Monday, 20 July 2009

SThree bucks pricing trends

(By Anthony Miller – Monday 20th July 2009 9:00am). It was as horrible as they thought it would be. Despite muted signs of market stability (see SThree sees UK ICT recruitment slump near bottom), leading UK ITSA (IT staff agency) SThree saw earnings almost disappear in its first half to 31st May (see here). This was in part due to a £8.5m restructuring charge as, unusually for SThree, it had to resort to layoffs to cut staff, rather let than it’s ‘Darwinian’ compensation policy (see SThree – survival of the fittest) take its natural course.

That said, SThree managed to increase average pricing when most others are caving to customer pressure. Contractor gross margins improved 110bps to 22.5% (this is just dreamland for most recruitment firms, by the way) even though there were 22% fewer contactors at clients. Average permanent placement fees rose nearly 11% to £11.8k despite a 34% drop in placements. Overall, gross margins dipped from 35% to 33% with gross profit now firmly skewed 58%/42% in favour of SThree’s contractor business.

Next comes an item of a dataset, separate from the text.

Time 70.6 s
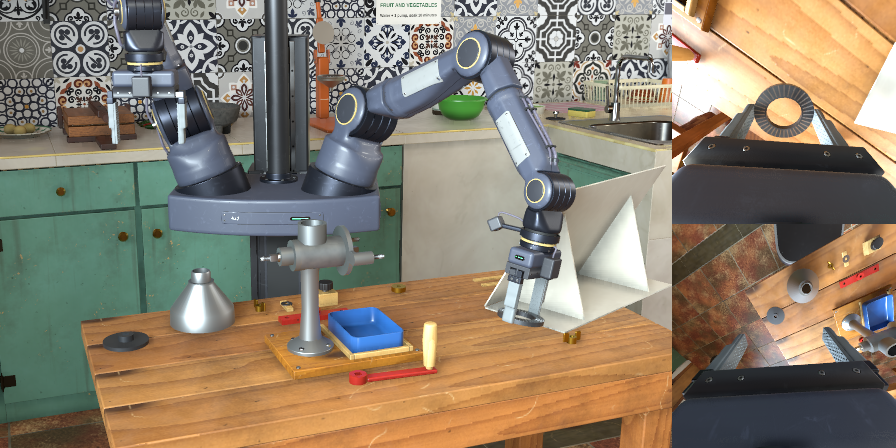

But what is really pushing SThree’s business forwards in these troubled times is its diversification into non-ICT disciplines and non-UK markets. Gross profits in SThree’s non-ICT segments (including accountancy/finance, banking, engineering, oil/gas, pharma and others) grew 9% to £24m, and is now 25% of the total. GP in non-UK businesses grew 20% to £51m, whereas UK GP fell 29% to £43m, i.e. for the first time SThree now earns more profit overseas than in the UK. Given its roots as a solely UK-based ITSA, it really shows how well CEO Russell Clements has both steered and managed the business.

But the immediate outlook still looks grim. Even SThree’s non-UK markets saw conditions deteriorate, and despite signs of stability in the UK, Clements said that “the data points are relatively limited” with no evidence as yet that the bottom has been reached. Firm hands are still required on the tiller!